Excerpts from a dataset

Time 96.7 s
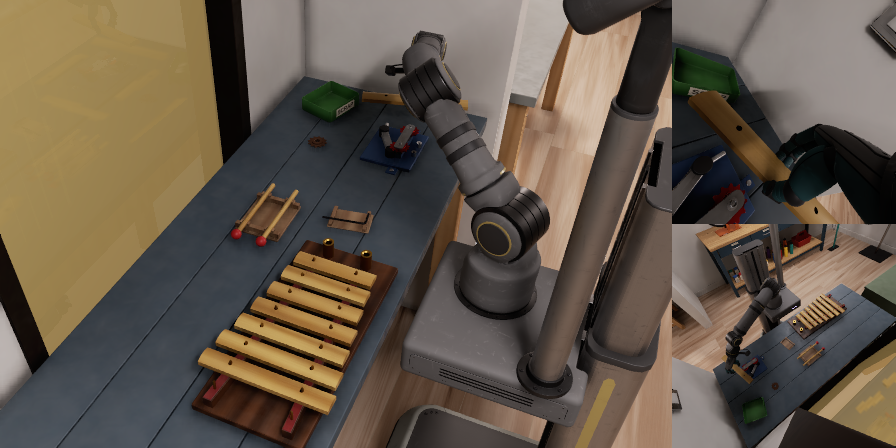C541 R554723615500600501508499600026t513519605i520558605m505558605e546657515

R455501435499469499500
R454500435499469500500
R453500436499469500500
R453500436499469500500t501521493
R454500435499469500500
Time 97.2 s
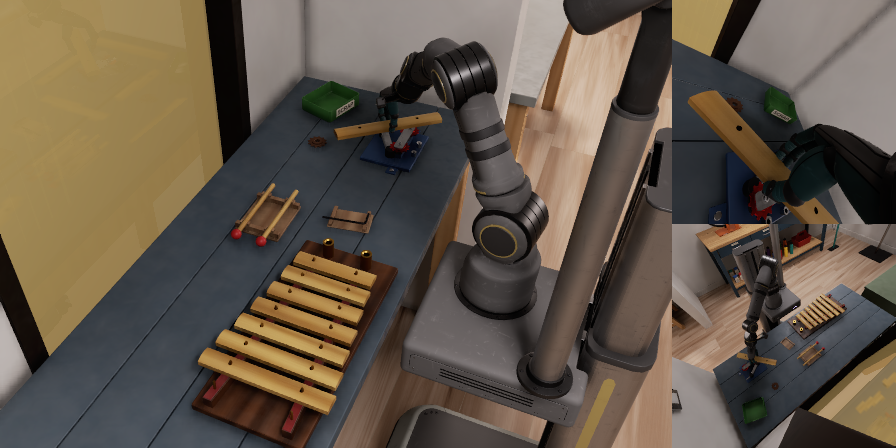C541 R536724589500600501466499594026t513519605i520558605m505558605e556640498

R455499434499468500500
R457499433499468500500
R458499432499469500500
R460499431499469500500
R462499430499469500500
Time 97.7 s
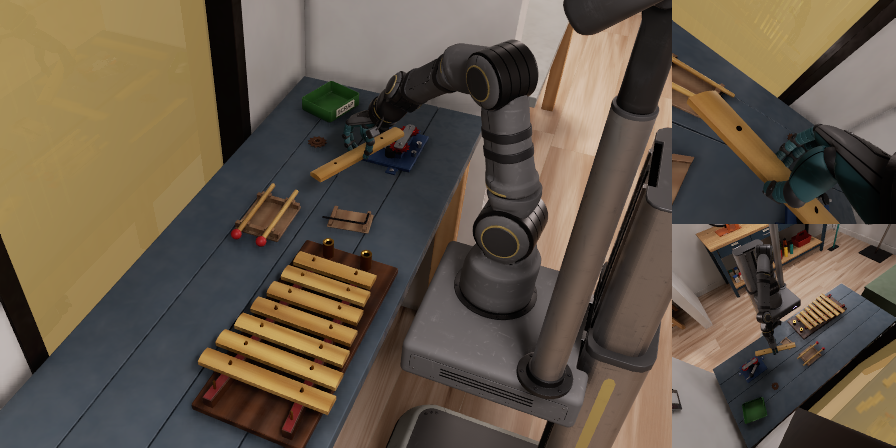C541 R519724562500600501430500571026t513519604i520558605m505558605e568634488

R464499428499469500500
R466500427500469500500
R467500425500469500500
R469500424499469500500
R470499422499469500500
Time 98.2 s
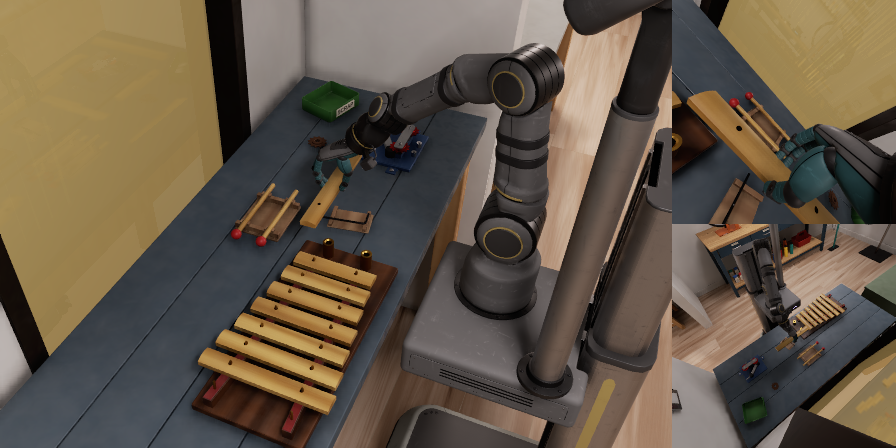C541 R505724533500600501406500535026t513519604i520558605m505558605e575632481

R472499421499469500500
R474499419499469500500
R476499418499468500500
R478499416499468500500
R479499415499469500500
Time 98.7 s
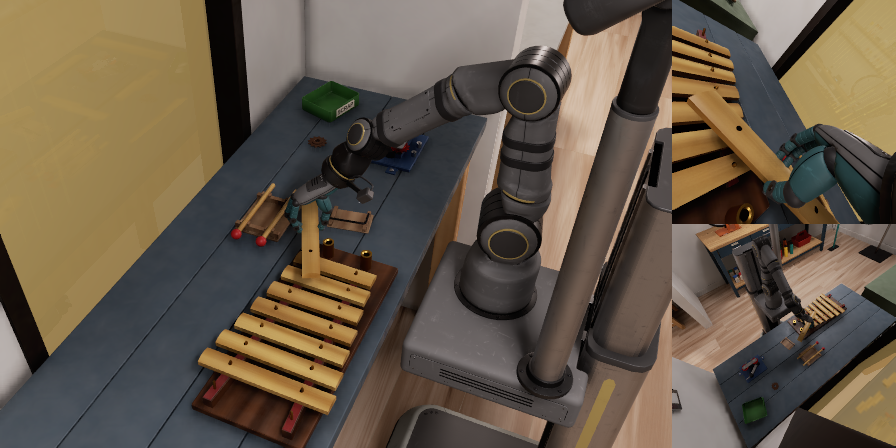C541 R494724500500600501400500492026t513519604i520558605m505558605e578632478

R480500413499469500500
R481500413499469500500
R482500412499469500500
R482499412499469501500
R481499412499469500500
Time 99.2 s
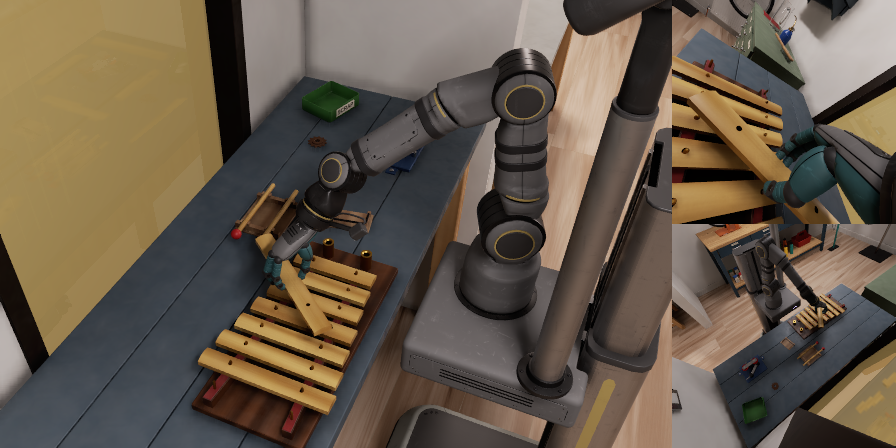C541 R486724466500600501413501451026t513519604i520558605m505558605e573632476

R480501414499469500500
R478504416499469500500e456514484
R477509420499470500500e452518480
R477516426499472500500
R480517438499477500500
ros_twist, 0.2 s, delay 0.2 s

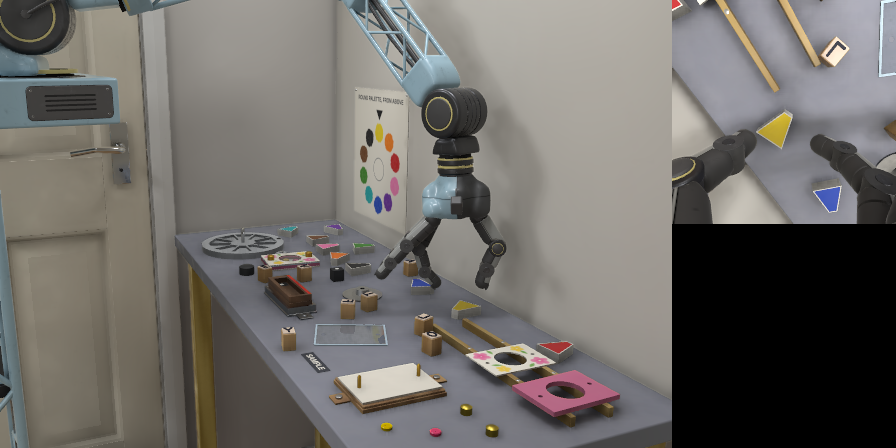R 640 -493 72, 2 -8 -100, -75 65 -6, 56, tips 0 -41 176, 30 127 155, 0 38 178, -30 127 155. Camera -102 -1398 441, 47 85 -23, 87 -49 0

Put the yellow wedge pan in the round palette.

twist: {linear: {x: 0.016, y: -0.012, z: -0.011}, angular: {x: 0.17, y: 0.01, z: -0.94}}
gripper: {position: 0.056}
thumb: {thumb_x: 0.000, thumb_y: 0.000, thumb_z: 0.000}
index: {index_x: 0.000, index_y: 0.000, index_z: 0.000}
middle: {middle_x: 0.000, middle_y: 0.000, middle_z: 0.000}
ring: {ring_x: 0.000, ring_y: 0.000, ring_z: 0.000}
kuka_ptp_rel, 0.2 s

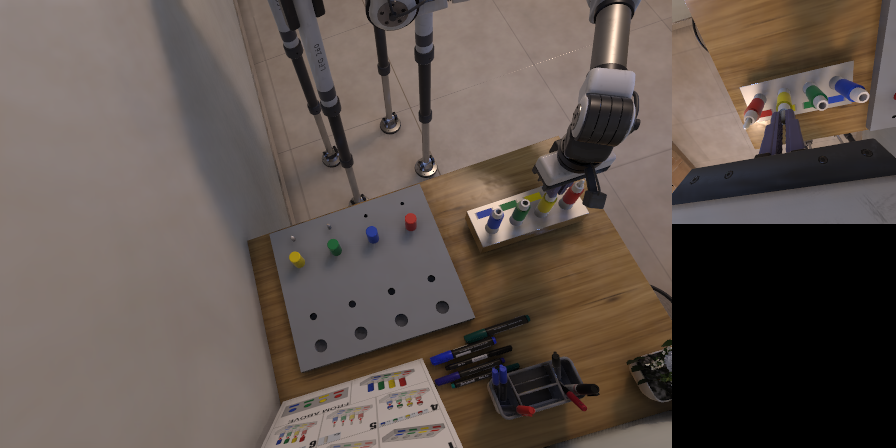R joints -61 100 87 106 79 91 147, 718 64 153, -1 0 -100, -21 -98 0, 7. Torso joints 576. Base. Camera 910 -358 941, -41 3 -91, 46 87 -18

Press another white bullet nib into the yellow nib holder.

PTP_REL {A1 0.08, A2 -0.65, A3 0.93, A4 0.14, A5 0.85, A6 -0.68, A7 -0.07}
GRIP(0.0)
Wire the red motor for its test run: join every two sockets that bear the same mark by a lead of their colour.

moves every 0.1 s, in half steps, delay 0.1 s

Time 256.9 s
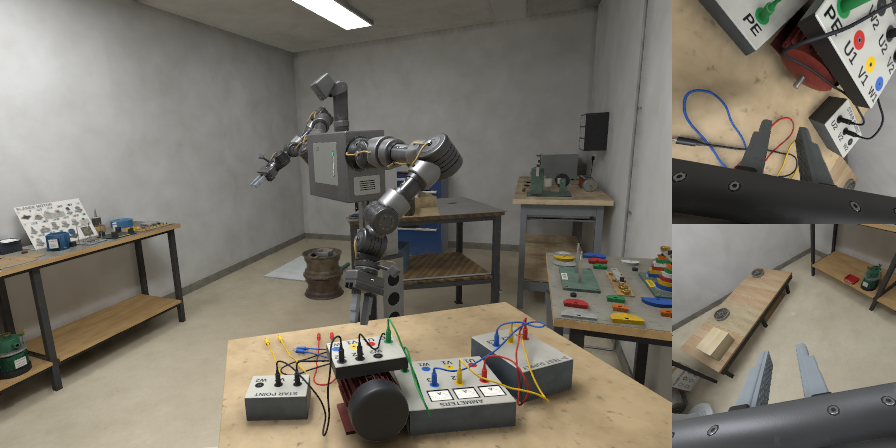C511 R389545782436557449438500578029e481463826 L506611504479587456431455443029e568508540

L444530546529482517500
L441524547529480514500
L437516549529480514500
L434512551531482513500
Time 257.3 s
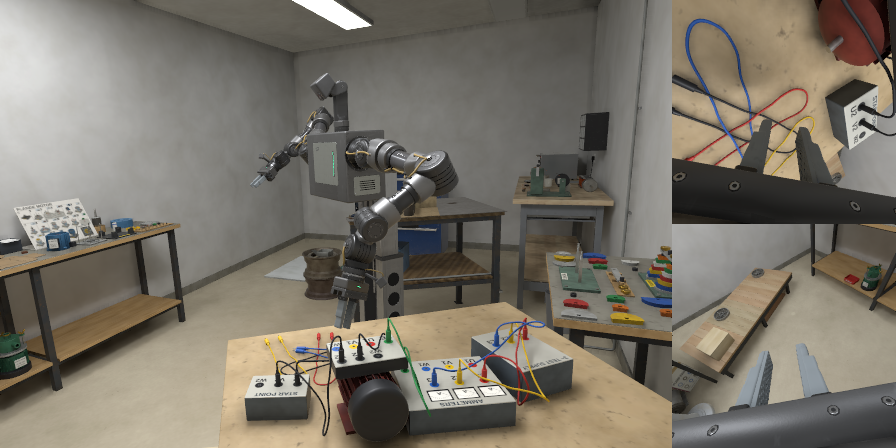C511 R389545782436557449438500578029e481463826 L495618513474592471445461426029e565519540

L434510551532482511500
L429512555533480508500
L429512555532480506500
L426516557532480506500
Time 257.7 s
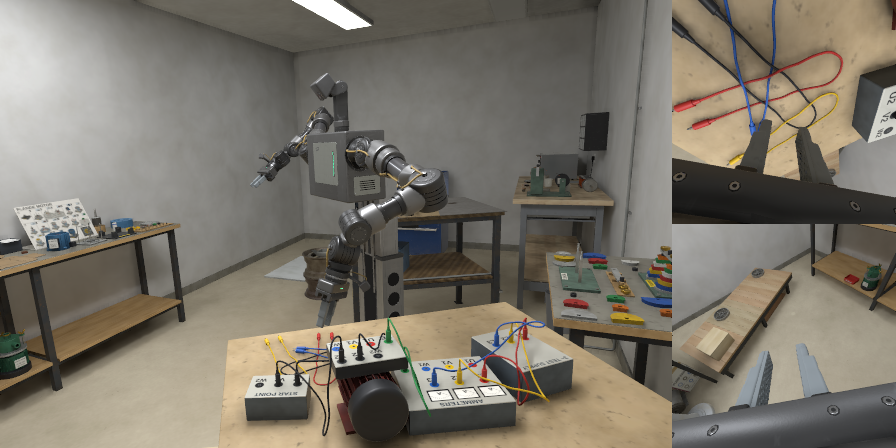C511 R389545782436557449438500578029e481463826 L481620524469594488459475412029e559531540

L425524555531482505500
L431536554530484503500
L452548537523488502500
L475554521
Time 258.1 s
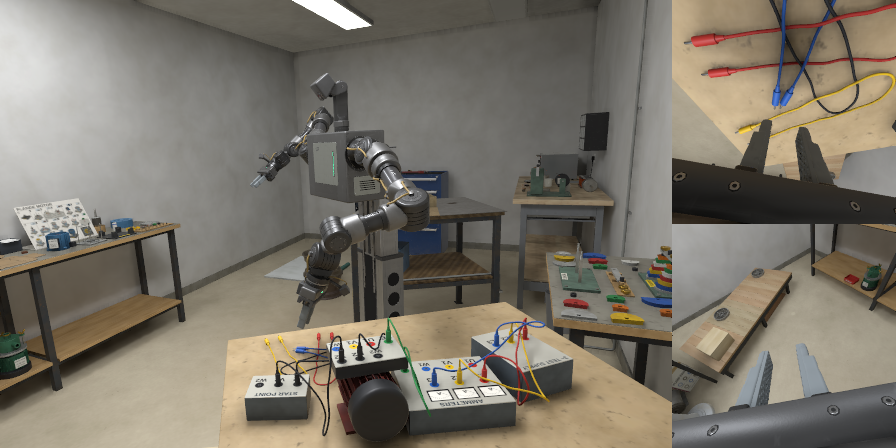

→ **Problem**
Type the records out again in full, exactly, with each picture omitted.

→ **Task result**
Time 96.7 s
C541 R554723615500600501508499600026t513519605i520558605m505558605e546657515

R455501435499469499500
R454500435499469500500
R453500436499469500500
R453500436499469500500t501521493
R454500435499469500500
Time 97.2 s
C541 R536724589500600501466499594026t513519605i520558605m505558605e556640498

R455499434499468500500
R457499433499468500500
R458499432499469500500
R460499431499469500500
R462499430499469500500
Time 97.7 s
C541 R519724562500600501430500571026t513519604i520558605m505558605e568634488

R464499428499469500500
R466500427500469500500
R467500425500469500500
R469500424499469500500
R470499422499469500500
Time 98.2 s
C541 R505724533500600501406500535026t513519604i520558605m505558605e575632481

R472499421499469500500
R474499419499469500500
R476499418499468500500
R478499416499468500500
R479499415499469500500
Time 98.7 s
C541 R494724500500600501400500492026t513519604i520558605m505558605e578632478

R480500413499469500500
R481500413499469500500
R482500412499469500500
R482499412499469501500
R481499412499469500500
Time 99.2 s
C541 R486724466500600501413501451026t513519604i520558605m505558605e573632476

R480501414499469500500
R478504416499469500500e456514484
R477509420499470500500e452518480
R477516426499472500500
R480517438499477500500
ros_twist, 0.2 s, delay 0.2 s

R 640 -493 72, 2 -8 -100, -75 65 -6, 56, tips 0 -41 176, 30 127 155, 0 38 178, -30 127 155. Camera -102 -1398 441, 47 85 -23, 87 -49 0

Put the yellow wedge pan in the round palette.

twist: {linear: {x: 0.016, y: -0.012, z: -0.011}, angular: {x: 0.17, y: 0.01, z: -0.94}}
gripper: {position: 0.056}
thumb: {thumb_x: 0.000, thumb_y: 0.000, thumb_z: 0.000}
index: {index_x: 0.000, index_y: 0.000, index_z: 0.000}
middle: {middle_x: 0.000, middle_y: 0.000, middle_z: 0.000}
ring: {ring_x: 0.000, ring_y: 0.000, ring_z: 0.000}
kuka_ptp_rel, 0.2 s

R joints -61 100 87 106 79 91 147, 718 64 153, -1 0 -100, -21 -98 0, 7. Torso joints 576. Base. Camera 910 -358 941, -41 3 -91, 46 87 -18

Press another white bullet nib into the yellow nib holder.

PTP_REL {A1 0.08, A2 -0.65, A3 0.93, A4 0.14, A5 0.85, A6 -0.68, A7 -0.07}
GRIP(0.0)
Wire the red motor for its test run: join every two sockets that bear the same mark by a lead of their colour.

moves every 0.1 s, in half steps, delay 0.1 s

Time 256.9 s
C511 R389545782436557449438500578029e481463826 L506611504479587456431455443029e568508540

L444530546529482517500
L441524547529480514500
L437516549529480514500
L434512551531482513500
Time 257.3 s
C511 R389545782436557449438500578029e481463826 L495618513474592471445461426029e565519540

L434510551532482511500
L429512555533480508500
L429512555532480506500
L426516557532480506500
Time 257.7 s
C511 R389545782436557449438500578029e481463826 L481620524469594488459475412029e559531540

L425524555531482505500
L431536554530484503500
L452548537523488502500
L475554521
Time 258.1 s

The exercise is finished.